2021年11月13日 10時09分51秒 | つれづれ写真録
(承前)

 オホーツク管内斜里町の知床自然センターそその周辺では10月1日から10日まで「知床サスティナブルウイーク」( https://sustainablefes.shiretoko.or.jp/art )が開かれ、トークや、トレッキングツアーなど、さまざまな催しが展開されていました。

 アートのプログラムも多数ありました。
 前項の2人展「RIMSE」と、さっぽろアートビーンズ「自然のトルク」もそのひとつです。

 
 リンク先には、次のアートプログラムも記されています。

 ■JVCケンウッド・デザイン「感性の森 2021~#SHIRETOKO」Online配信 (10月1~10日)

 ■加々見 太地「しれとこ・森のポイエーシス」

 ■Muranishenko サンドアートパフォーマンス (10月1日)

 ■森のブックカフェ by 流氷文庫シリエトク (10月3日)

 このうち、終了期限を設けず展示することになっていたのが、加々見さんの作品です。

 加々見太地さんは東京藝大の彫刻研究科を修了した若手作家。

 会場は、同センターから続く「森づくりの道・開拓小屋コース」の先のほうのようです。

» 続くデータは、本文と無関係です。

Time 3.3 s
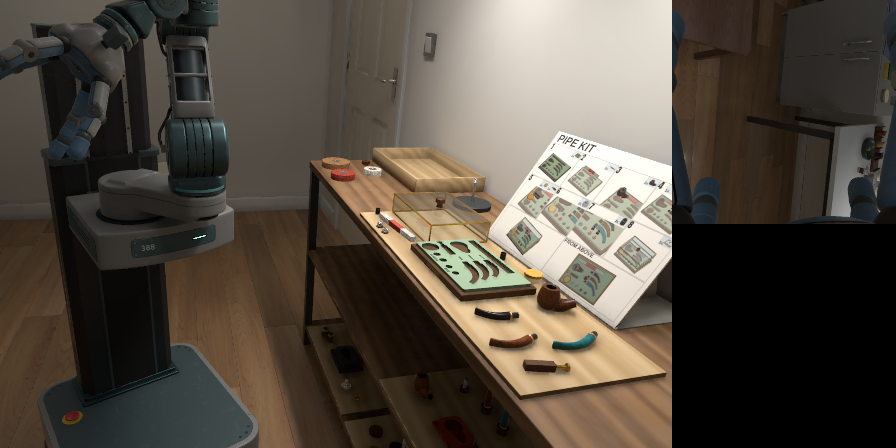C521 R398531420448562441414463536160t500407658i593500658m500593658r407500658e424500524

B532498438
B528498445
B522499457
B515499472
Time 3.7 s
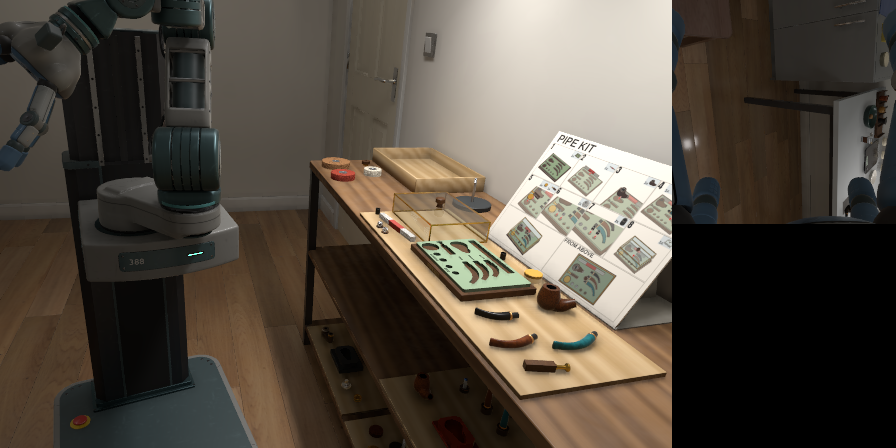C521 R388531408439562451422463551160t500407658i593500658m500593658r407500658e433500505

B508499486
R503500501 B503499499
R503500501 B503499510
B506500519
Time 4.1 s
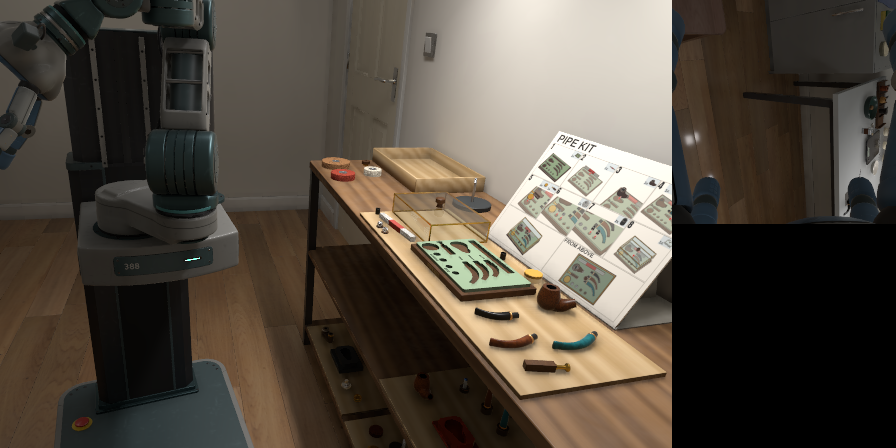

 センター内の略地図では位置関係や距離がいまひとつわかりにくいのですが、とりあえず、行ってみることにしました。
 個人的には、センターからそれほど離れていない「フレペの滝」などにも行ってみたいのですが、この際、アートです。

 道路を渡って、コースに足を踏み入れるなり、早くも後悔の念がきざしました。

 クマがいそうな、ヤバそうな雰囲気に満ちている…。 




 
 「知床サスティナブルウイーク」のサイトには、次のように書いてありました。

知床の森づくり「しれとこ100平方メートル運動」と「彫刻家・加々見太地」による、自然とアートのコラボレーションプロジェクト。森づくりの過程で生じるアカエゾマツの間伐材を用いて、加々見太地が彫刻作品の現地制作と野外展示をおこないます。

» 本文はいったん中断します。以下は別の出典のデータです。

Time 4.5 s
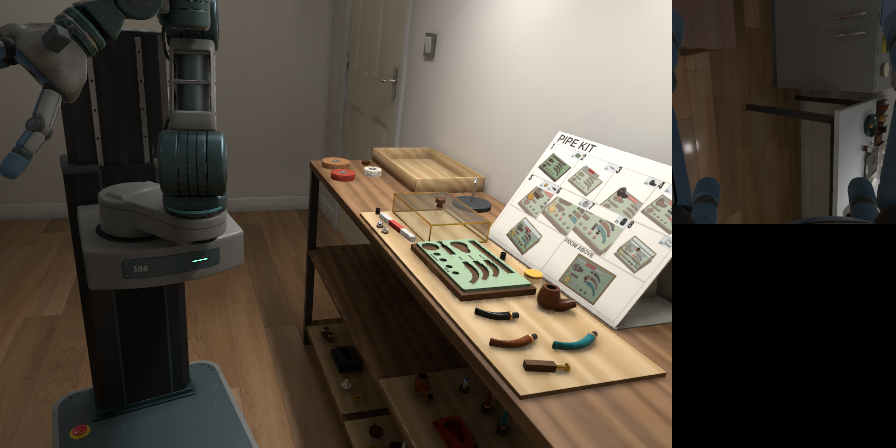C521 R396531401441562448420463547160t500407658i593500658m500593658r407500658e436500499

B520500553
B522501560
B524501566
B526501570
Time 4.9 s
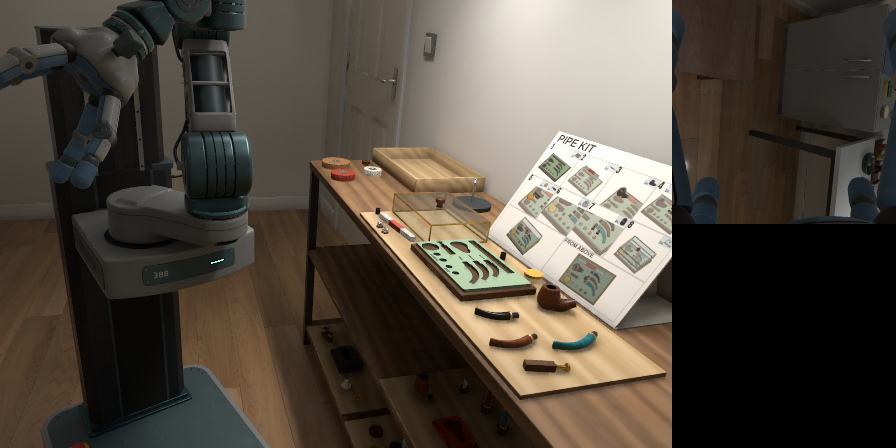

タイトルの「ポイエーシス」とは「創造」や「制作」を意味するギリシャ語で、自然そのものが内包する豊かさを、人びとの創作を通じて取り出し、形にあらわす行為と捉えられます。

間伐材がアート作品として立ちあらわれ、歳月と共に森に還元されていく過程を含めた常設展示とすることで、知床における自然と人の豊かな関係性を提示するプロジェクトです。






 ただ、わりと近くを知床横断道路が通っていて、車の音が時折聞こえてくるのが救いです。

 コースの途中、知床横断道路を横切るところもあります。
 道路を渡ってすぐのところに、かつての開拓小屋が残されていました。
 戦後、こんなところにまで入植した人がいたんですね。

 秋も深くなり、虫はほとんどおらず、鳥の鳴き声もしません。
 わざと落ち葉の中を歩いて音をたてるなどして、クマを警戒しながら前へと進みます。

 コースの入り口で、戻ってきた2人連れとすれ違ったほかは、だれひとりとして人間の姿はありません。
 万一クマに襲われたら、しばらく発見されなさそうです。









 というわけで、帰りのバスの時間も心配になってきたし、ますますクマが怖いので、やむを得なく引き返すことにしました。

 仕方ない。
 こういうときは、引き返すことが、勇気のあかしなんだ。

 ふんの跡があるとか、なにか動くものの影があるとか、具体的な根拠があったわけではないのですが、出会ってしまったときにはもう遅いのです。

 紅葉は西日に照らされて、きらきらと美しく輝いています。
 クマの心配さえ無ければ、楽しい山道でした。


 作品「森のポイエーシス」は常設展示とされています。
 機会があったら、おおぜいでにぎやかに山歩きをしながら再チャレンジしたいです。